The huge corruption case swirling around Brazilian oil company Petrobras is being called the world’s largest, and increasing numbers of Norwegian companies seem to be getting tangled up in it. Norwegian bosses mostly claim no knowledge of any bribes being paid, but investigations are underway on several fronts.
Sevan Marine’s rig deals with Petrobras are not the only business transactions with the corruption-embroiled Brazilian company that are sounding alarms. Several other Norwegian companies are also having to investigate their own transactions because of suspected bribery.
Newspaper Dagens Næringsliv (DN) reported on Monday that the latest company feeling a need to probe suspected or unwitting involvement in the Petrobras scandal is Akastor, which was spun off from the large Norwegian oil supply company Aker Solutions in 2014. It’s now run by Kristian Monsen Røkke, son of the wealthy self-made Norwegian industrialist controlling Aker Solutions, Kjell Inge Røkke.
In addition to new questions tied to payments made by an Akastor subsidiary, both criminal and internal investigations already are underway regarding the involvement of another large Norwegian company, Sevan Marine of Arendal, with Petrobras.
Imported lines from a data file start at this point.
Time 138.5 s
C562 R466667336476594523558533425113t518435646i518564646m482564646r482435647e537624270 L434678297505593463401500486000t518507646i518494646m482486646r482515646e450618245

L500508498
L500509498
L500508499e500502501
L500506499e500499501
DN reported that other Norwegian firms faced with questions about their own dealings with Petrobras include LMG Marin of Bergen, Subsea 7 controlled by London-based Kristian Siem and Rolls Royce Marine.
Norwegian companies as a whole have invested an estimated NOK 175 billion (USD 20 billion) in Brazilian ventures, a volume that has prompted various Norwegian government ministers and members of the royal family to make a string of official trips to Brazil in recent years. Monica Mæland, Norway’s current trade minister, was in Brazil this spring with Crown Prince Haakon and a large Norwegian business delegation, officially to enhance ties with Brazilian companies. They arrived, however, in a country plagued by political chaos, corruption allegations, ill effects of the dive in oil prices and high unemployment rates.
“This is a country in a critical situation,” Mæland told DN. “One main reason is the corruption which has been and still is a major problem, first and foremost at Petrobras, combined with the economic downturn in the oil and gas industry.”